Saturday, May 13, 2006

Typewriters and Nostalgia

Darren Wershler-Henry on typewriters and nostalgia:

The effect of nostalgia on our perception of the past is considerable. It's like a thick smear of Vaseline on the lens of a movie camera, blurring our objectivity. From the far side of the millennial divide, a photo of a typewriter doesn't just show a machine but an icon of unalienated modernist writing. The typewriter has become a symbol of a non-existent sepia-toned era when people typed passionately late into the night under the flickering light of a single naked bulb, sleeves rolled up, suspenders hanging down, lighting each new cigarette off the smouldering butt of the last, occasionally taking a pull from the bottle of bourbon in the bottom drawer of the filing cabinet.

[...]


Here's an object lesson: walk down to the corner bookstore and see how many books — novels, memoirs, and anthologies alike — sport covers featuring grainy sepia-toned close-up photos of of typewriter keyboards. You'll be there a while, I guarantee it, because there are far too many examples to bother citing. The typewriter is the pre-eminent symbol for earnest, unalienated writing and one of the biggest visual clichés of our age.
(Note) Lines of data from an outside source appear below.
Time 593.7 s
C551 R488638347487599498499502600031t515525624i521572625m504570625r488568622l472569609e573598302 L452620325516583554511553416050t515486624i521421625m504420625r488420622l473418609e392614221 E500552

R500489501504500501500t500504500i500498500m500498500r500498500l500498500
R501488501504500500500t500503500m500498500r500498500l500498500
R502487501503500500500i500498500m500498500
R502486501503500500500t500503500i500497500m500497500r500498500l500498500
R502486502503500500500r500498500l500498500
From The Iron Whim: A Fragmented History of Typewriting (McClelland & Stewart, 2005) at 25 & 26.

3 comments:

Messed Up said...

very interesting view, i must come back and read more.

Anonymous said...

Ooooo.....I heard about that book; must put it on my list.

I am a tad obsessed with those old Underwood typewriters. I will purchase just about anything that uses the image of an old typewriter.....address books, magnets, greeting cards...you name it.

The goal is to have a lovely old Underwood for my library.

Kate S. said...

Patricia,

Me too! There's a lovely irony to the fact that the book is a deconstruction of the mystique of the typewriter yet many readers will be drawn to it precisely because we are in thrall to that mystique.